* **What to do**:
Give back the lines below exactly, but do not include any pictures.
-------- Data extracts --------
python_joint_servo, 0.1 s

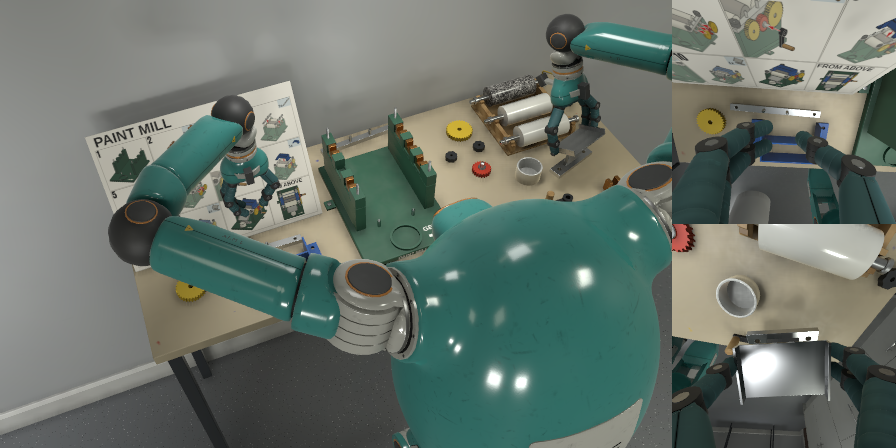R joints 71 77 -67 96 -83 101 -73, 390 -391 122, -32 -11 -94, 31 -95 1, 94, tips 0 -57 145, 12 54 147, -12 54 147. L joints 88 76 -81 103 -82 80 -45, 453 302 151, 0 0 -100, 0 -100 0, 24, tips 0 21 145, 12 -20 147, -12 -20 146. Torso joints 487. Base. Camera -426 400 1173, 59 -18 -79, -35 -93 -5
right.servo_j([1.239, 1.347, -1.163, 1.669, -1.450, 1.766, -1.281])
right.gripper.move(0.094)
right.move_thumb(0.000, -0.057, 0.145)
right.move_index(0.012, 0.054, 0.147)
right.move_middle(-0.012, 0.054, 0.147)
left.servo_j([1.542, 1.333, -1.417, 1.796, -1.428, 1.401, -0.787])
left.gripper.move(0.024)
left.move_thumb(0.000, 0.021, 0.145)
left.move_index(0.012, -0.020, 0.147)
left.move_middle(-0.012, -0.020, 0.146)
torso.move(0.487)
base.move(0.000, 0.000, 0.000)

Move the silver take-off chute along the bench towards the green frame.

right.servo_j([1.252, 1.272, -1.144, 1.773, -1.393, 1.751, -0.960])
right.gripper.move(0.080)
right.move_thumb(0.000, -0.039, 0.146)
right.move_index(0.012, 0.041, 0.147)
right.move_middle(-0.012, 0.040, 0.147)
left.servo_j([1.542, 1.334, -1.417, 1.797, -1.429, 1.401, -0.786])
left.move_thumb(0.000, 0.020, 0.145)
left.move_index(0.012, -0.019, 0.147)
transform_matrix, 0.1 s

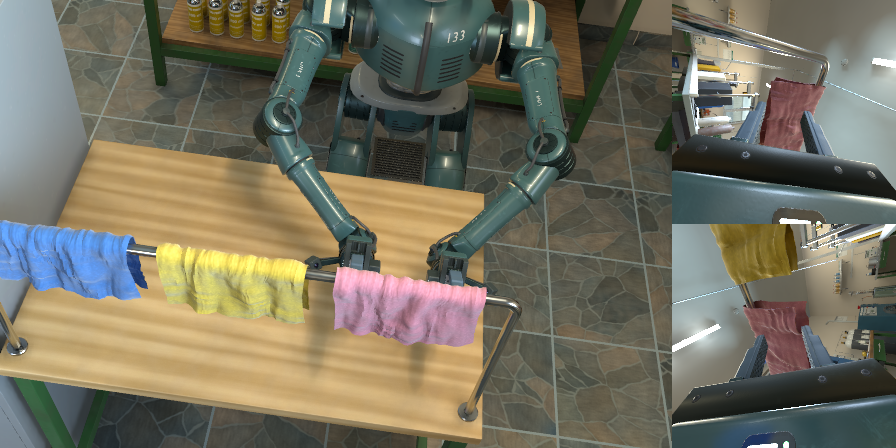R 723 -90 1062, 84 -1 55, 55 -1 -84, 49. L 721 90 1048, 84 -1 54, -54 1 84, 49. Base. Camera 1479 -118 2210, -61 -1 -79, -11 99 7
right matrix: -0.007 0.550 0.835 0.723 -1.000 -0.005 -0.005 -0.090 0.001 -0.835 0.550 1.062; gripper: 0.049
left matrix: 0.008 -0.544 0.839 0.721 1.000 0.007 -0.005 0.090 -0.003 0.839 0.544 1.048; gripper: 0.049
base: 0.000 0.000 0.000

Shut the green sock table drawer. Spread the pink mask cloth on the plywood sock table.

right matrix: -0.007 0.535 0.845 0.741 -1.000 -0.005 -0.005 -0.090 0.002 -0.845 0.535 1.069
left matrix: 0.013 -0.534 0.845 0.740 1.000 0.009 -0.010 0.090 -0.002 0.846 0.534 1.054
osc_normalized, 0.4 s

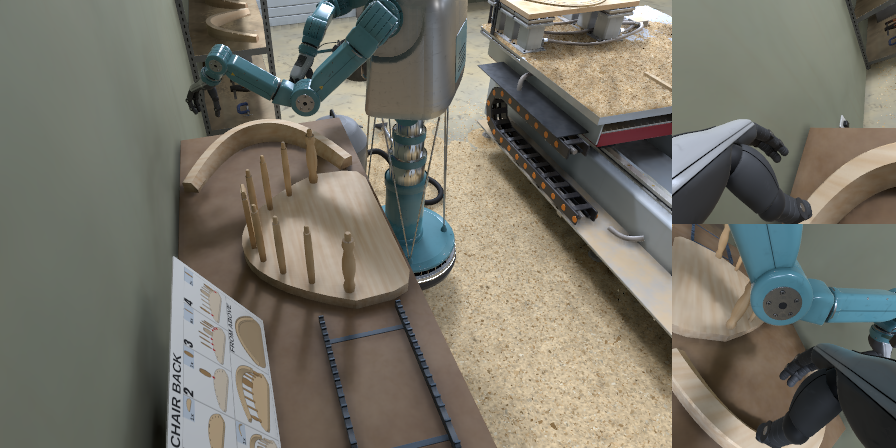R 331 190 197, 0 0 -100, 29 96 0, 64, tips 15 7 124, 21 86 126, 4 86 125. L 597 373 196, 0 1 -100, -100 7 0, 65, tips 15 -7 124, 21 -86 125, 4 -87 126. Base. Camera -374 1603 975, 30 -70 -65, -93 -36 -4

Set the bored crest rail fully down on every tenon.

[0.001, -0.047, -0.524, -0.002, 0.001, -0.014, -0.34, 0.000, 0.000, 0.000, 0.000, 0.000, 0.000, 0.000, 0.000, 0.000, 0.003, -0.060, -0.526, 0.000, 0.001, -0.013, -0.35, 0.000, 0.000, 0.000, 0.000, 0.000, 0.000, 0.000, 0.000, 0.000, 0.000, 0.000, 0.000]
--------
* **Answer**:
python_joint_servo, 0.1 s

R joints 71 77 -67 96 -83 101 -73, 390 -391 122, -32 -11 -94, 31 -95 1, 94, tips 0 -57 145, 12 54 147, -12 54 147. L joints 88 76 -81 103 -82 80 -45, 453 302 151, 0 0 -100, 0 -100 0, 24, tips 0 21 145, 12 -20 147, -12 -20 146. Torso joints 487. Base. Camera -426 400 1173, 59 -18 -79, -35 -93 -5
right.servo_j([1.239, 1.347, -1.163, 1.669, -1.450, 1.766, -1.281])
right.gripper.move(0.094)
right.move_thumb(0.000, -0.057, 0.145)
right.move_index(0.012, 0.054, 0.147)
right.move_middle(-0.012, 0.054, 0.147)
left.servo_j([1.542, 1.333, -1.417, 1.796, -1.428, 1.401, -0.787])
left.gripper.move(0.024)
left.move_thumb(0.000, 0.021, 0.145)
left.move_index(0.012, -0.020, 0.147)
left.move_middle(-0.012, -0.020, 0.146)
torso.move(0.487)
base.move(0.000, 0.000, 0.000)

Move the silver take-off chute along the bench towards the green frame.

right.servo_j([1.252, 1.272, -1.144, 1.773, -1.393, 1.751, -0.960])
right.gripper.move(0.080)
right.move_thumb(0.000, -0.039, 0.146)
right.move_index(0.012, 0.041, 0.147)
right.move_middle(-0.012, 0.040, 0.147)
left.servo_j([1.542, 1.334, -1.417, 1.797, -1.429, 1.401, -0.786])
left.move_thumb(0.000, 0.020, 0.145)
left.move_index(0.012, -0.019, 0.147)
transform_matrix, 0.1 s

R 723 -90 1062, 84 -1 55, 55 -1 -84, 49. L 721 90 1048, 84 -1 54, -54 1 84, 49. Base. Camera 1479 -118 2210, -61 -1 -79, -11 99 7
right matrix: -0.007 0.550 0.835 0.723 -1.000 -0.005 -0.005 -0.090 0.001 -0.835 0.550 1.062; gripper: 0.049
left matrix: 0.008 -0.544 0.839 0.721 1.000 0.007 -0.005 0.090 -0.003 0.839 0.544 1.048; gripper: 0.049
base: 0.000 0.000 0.000

Shut the green sock table drawer. Spread the pink mask cloth on the plywood sock table.

right matrix: -0.007 0.535 0.845 0.741 -1.000 -0.005 -0.005 -0.090 0.002 -0.845 0.535 1.069
left matrix: 0.013 -0.534 0.845 0.740 1.000 0.009 -0.010 0.090 -0.002 0.846 0.534 1.054
osc_normalized, 0.4 s

R 331 190 197, 0 0 -100, 29 96 0, 64, tips 15 7 124, 21 86 126, 4 86 125. L 597 373 196, 0 1 -100, -100 7 0, 65, tips 15 -7 124, 21 -86 125, 4 -87 126. Base. Camera -374 1603 975, 30 -70 -65, -93 -36 -4

Set the bored crest rail fully down on every tenon.

[0.001, -0.047, -0.524, -0.002, 0.001, -0.014, -0.34, 0.000, 0.000, 0.000, 0.000, 0.000, 0.000, 0.000, 0.000, 0.000, 0.003, -0.060, -0.526, 0.000, 0.001, -0.013, -0.35, 0.000, 0.000, 0.000, 0.000, 0.000, 0.000, 0.000, 0.000, 0.000, 0.000, 0.000, 0.000]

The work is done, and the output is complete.